Marina Cashdan, head of creative and communications at Harry’s, tells D2C FYI that the decision to do the first joint campaign came from her thinking harder about how shaving products “have always lived in a pretty binary space.”

Harry’s, which started offering D2C subscriptions back in 2013 and introduced the Flamingo women’s brand in 2018, did too.

“It felt like time for us to acknowledge that people aren’t so 'choose either A or B’ about razors,” Cashdan says. “It’s much more fluid than the personal care industry has represented.”

The point of the campaign, she says, is that “hair removal should be comfortable and supportive and inclusive, no matter your gender.”

Harry’s chose portraits based on the insight that so many people in the LGBTQ+ community still feel invisible. Photographs “show them portrayed in a way that is humanistic, beautiful and elegant -- but still fun, playful and celebratory.”

And to inject some splash of Pride, she says images on the packaging will include lines of color drawn over the portraiture, “adding vibrancy and movement.”

Themed “Hair is Hair,” the effort leans heavily into out-of-home as more Pride events return to in-person. That includes LinkNYC kiosks and wheat-pasting.

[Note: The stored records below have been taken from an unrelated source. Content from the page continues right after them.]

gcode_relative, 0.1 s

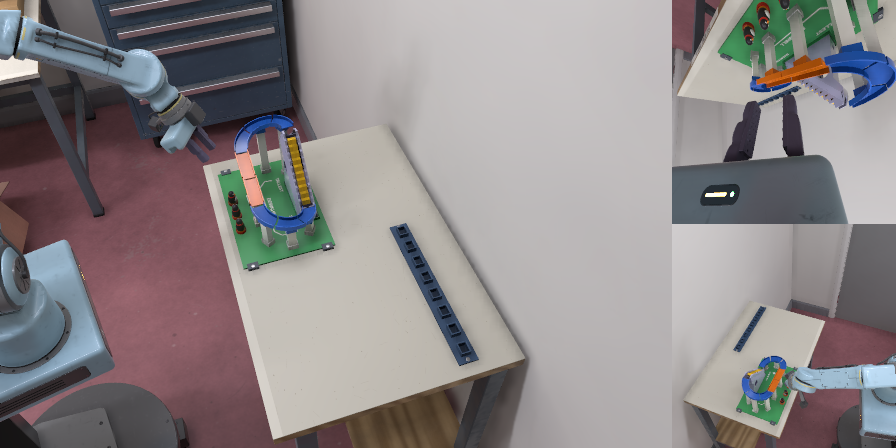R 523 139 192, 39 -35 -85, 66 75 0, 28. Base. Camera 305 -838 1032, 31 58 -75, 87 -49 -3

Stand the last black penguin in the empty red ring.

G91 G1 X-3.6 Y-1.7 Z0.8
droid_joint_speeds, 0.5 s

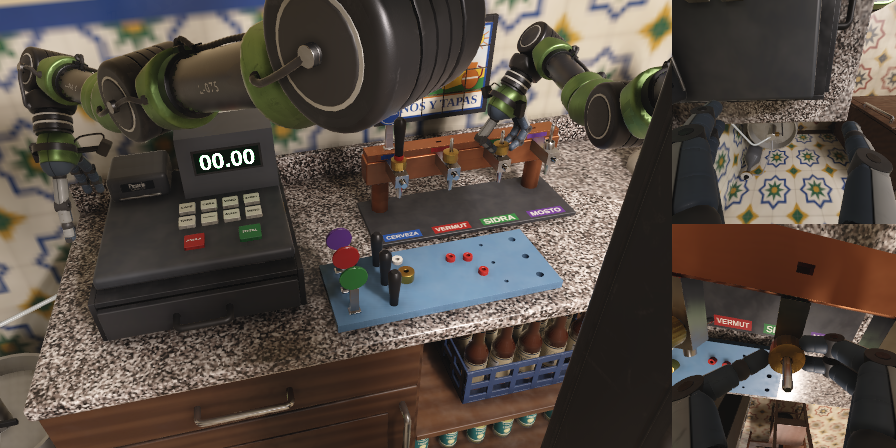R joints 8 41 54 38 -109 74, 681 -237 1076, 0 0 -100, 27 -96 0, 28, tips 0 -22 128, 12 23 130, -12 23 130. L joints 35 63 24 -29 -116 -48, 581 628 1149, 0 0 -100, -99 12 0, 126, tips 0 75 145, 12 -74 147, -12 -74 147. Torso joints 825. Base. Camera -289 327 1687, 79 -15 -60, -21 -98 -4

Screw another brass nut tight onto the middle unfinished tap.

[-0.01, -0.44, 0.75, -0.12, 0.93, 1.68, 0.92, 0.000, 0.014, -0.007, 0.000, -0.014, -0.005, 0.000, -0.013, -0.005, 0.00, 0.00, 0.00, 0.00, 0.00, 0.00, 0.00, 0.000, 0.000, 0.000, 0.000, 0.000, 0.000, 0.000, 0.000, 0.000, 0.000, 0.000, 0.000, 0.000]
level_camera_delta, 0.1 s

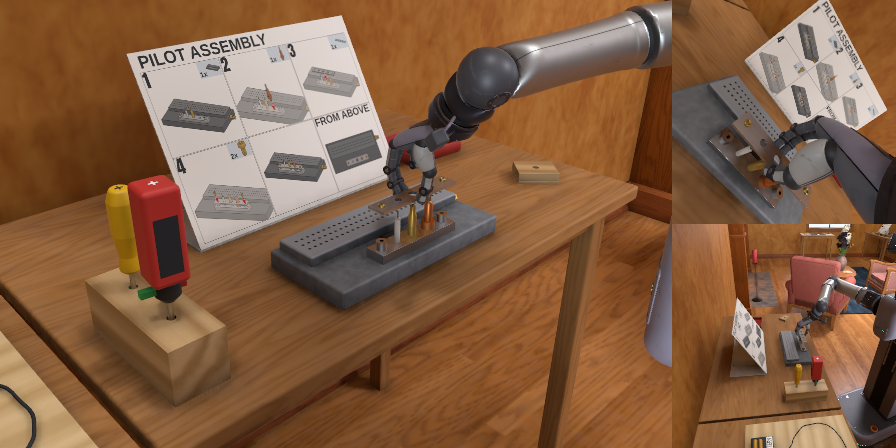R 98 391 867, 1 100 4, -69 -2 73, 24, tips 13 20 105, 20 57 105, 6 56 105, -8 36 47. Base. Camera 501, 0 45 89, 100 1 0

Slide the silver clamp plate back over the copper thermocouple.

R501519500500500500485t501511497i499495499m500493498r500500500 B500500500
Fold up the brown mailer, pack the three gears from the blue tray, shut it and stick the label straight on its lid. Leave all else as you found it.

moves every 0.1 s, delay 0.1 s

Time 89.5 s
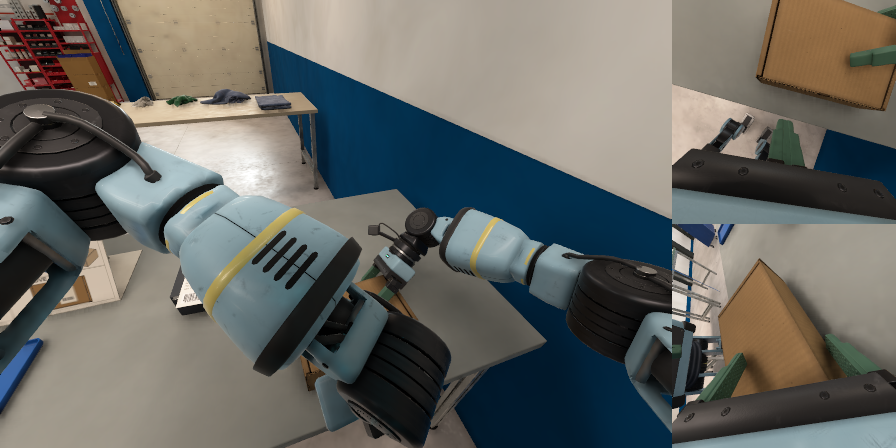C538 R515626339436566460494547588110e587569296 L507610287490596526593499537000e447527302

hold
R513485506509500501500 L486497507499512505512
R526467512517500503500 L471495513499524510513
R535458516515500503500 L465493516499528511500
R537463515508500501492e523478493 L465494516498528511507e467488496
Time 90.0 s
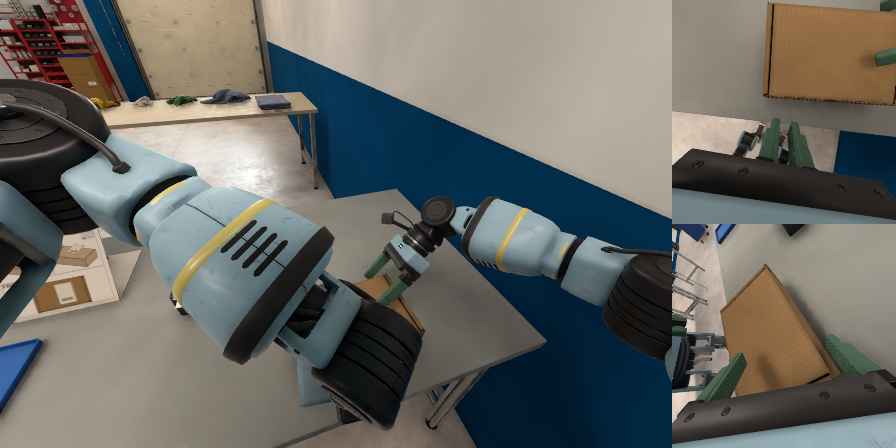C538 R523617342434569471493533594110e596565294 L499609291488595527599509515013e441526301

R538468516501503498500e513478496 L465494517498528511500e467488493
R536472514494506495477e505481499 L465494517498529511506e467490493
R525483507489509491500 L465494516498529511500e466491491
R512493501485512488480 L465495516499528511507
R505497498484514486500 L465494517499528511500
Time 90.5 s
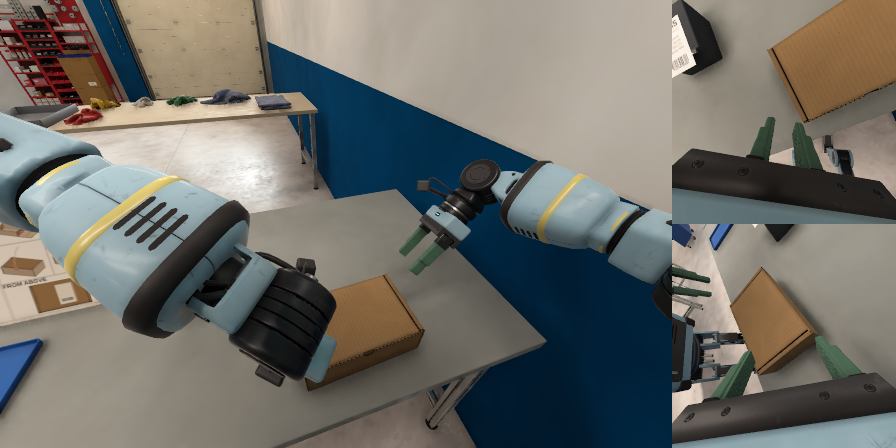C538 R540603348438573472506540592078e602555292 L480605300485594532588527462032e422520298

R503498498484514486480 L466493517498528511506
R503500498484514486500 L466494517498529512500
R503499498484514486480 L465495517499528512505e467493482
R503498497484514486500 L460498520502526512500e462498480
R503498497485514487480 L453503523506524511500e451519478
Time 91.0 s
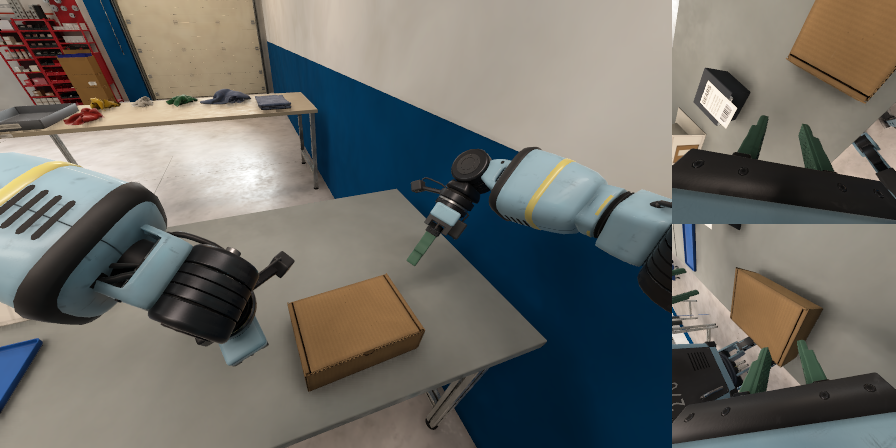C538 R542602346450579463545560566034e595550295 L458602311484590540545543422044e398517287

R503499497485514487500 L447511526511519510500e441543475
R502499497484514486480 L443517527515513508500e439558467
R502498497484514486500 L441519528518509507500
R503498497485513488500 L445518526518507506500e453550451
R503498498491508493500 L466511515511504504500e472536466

And while the campaign will appear on digital and social on the national level, “it presents an amazing opportunity in our hometown of New York, to show up physically as much as possible,” she says.

Posters will be especially visible along the route of the New York City Pride March.

For many, Pride is taking on a particular poignancy this year, given the more than 200 state bills aimed against the trans community.

“We want to continue to support this community that has gone through so many ups and downs,” Cashdan says.

All proceeds from this year’s specially Pride-themed set of products go straight to the Trevor Project, as they have for the past four years.

Last year, Harry’s generated $400,000, and its total donations to the group are $1.1 million. It’s also given $8 million to support access to mental health resources, helping some 900,000 men, especially in at-risk veteran, LGBTQ+ and Black communities.

“It’s important to us that our audience sees that to us, Pride is not a one-and-done kind of thing, but that we work with the Trevor Project all year long,” she says, adding that the company strives to see its efforts not so much as marketing campaigns, but as a commitment.